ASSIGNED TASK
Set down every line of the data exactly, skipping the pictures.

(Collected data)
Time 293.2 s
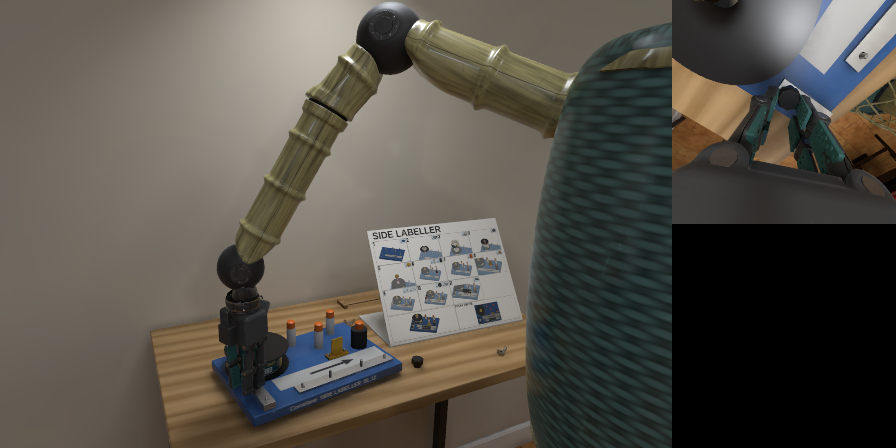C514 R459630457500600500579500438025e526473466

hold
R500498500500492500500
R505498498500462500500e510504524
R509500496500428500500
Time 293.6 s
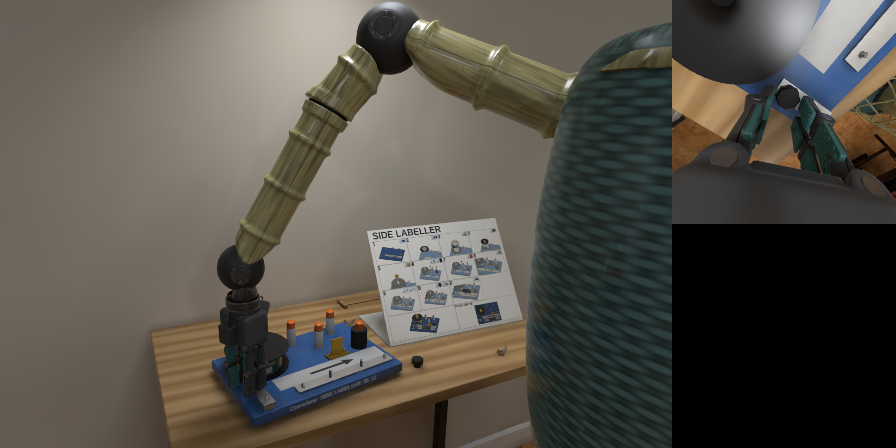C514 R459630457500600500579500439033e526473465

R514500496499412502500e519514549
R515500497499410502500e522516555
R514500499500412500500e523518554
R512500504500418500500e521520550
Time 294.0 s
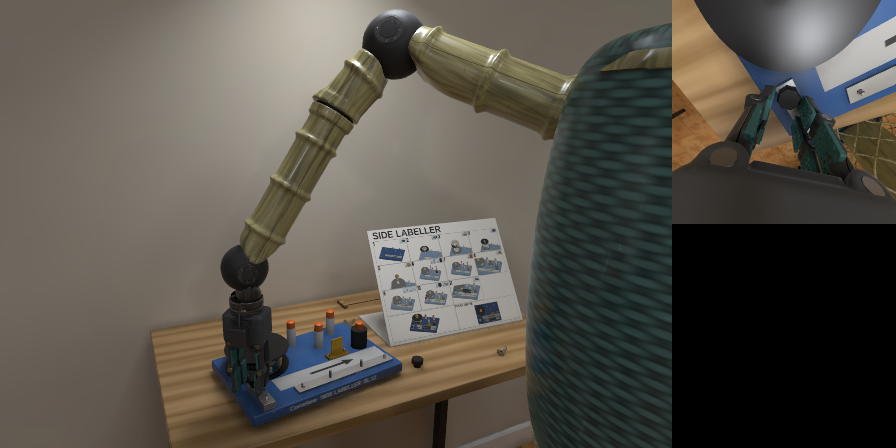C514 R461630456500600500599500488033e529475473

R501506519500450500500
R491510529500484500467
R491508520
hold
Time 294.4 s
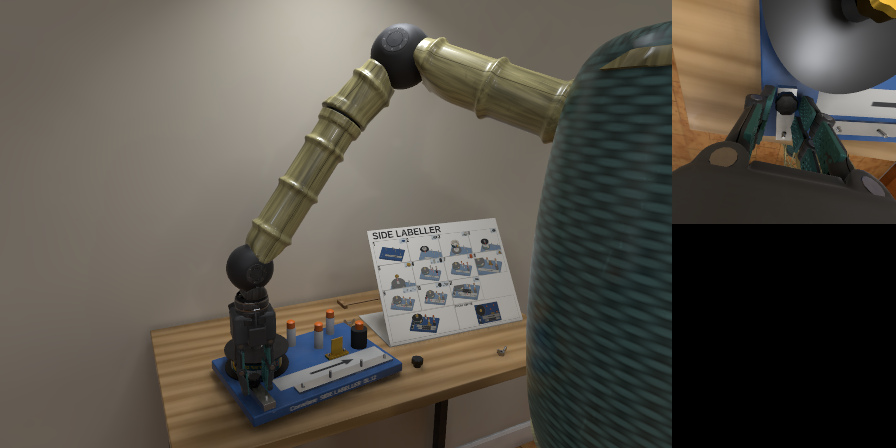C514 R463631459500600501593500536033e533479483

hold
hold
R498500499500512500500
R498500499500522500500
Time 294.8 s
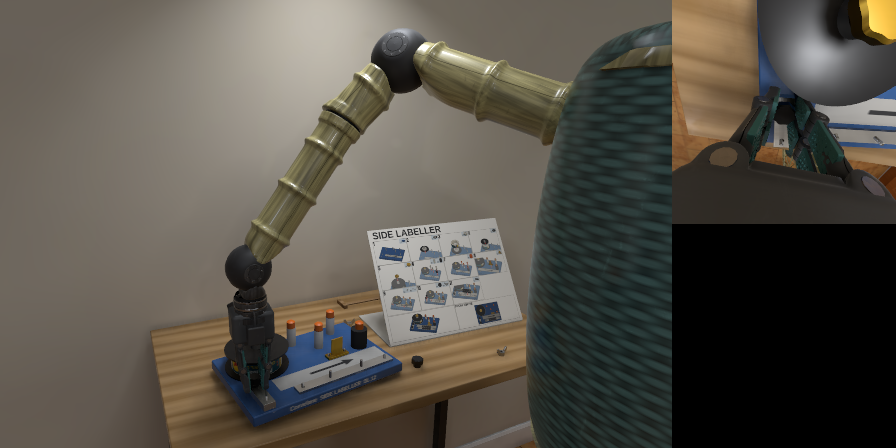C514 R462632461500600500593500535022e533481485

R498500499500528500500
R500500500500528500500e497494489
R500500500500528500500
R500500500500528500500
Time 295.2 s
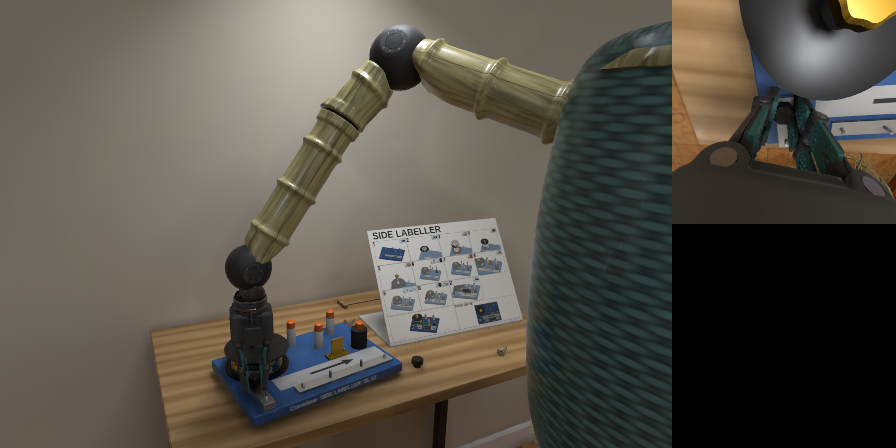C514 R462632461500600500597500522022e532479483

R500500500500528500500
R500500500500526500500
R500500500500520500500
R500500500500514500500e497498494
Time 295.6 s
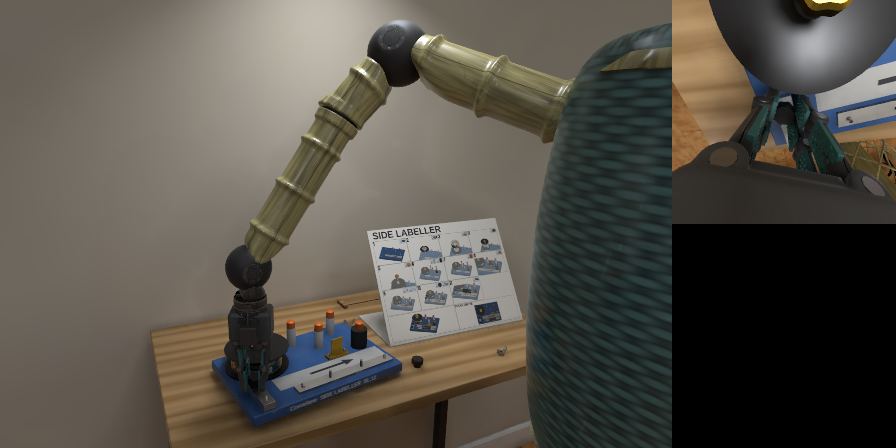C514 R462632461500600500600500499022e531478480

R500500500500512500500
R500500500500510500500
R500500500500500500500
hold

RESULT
Time 293.2 s
C514 R459630457500600500579500438025e526473466

hold
R500498500500492500500
R505498498500462500500e510504524
R509500496500428500500
Time 293.6 s
C514 R459630457500600500579500439033e526473465

R514500496499412502500e519514549
R515500497499410502500e522516555
R514500499500412500500e523518554
R512500504500418500500e521520550
Time 294.0 s
C514 R461630456500600500599500488033e529475473

R501506519500450500500
R491510529500484500467
R491508520
hold
Time 294.4 s
C514 R463631459500600501593500536033e533479483

hold
hold
R498500499500512500500
R498500499500522500500
Time 294.8 s
C514 R462632461500600500593500535022e533481485

R498500499500528500500
R500500500500528500500e497494489
R500500500500528500500
R500500500500528500500
Time 295.2 s
C514 R462632461500600500597500522022e532479483

R500500500500528500500
R500500500500526500500
R500500500500520500500
R500500500500514500500e497498494
Time 295.6 s
C514 R462632461500600500600500499022e531478480

R500500500500512500500
R500500500500510500500
R500500500500500500500
hold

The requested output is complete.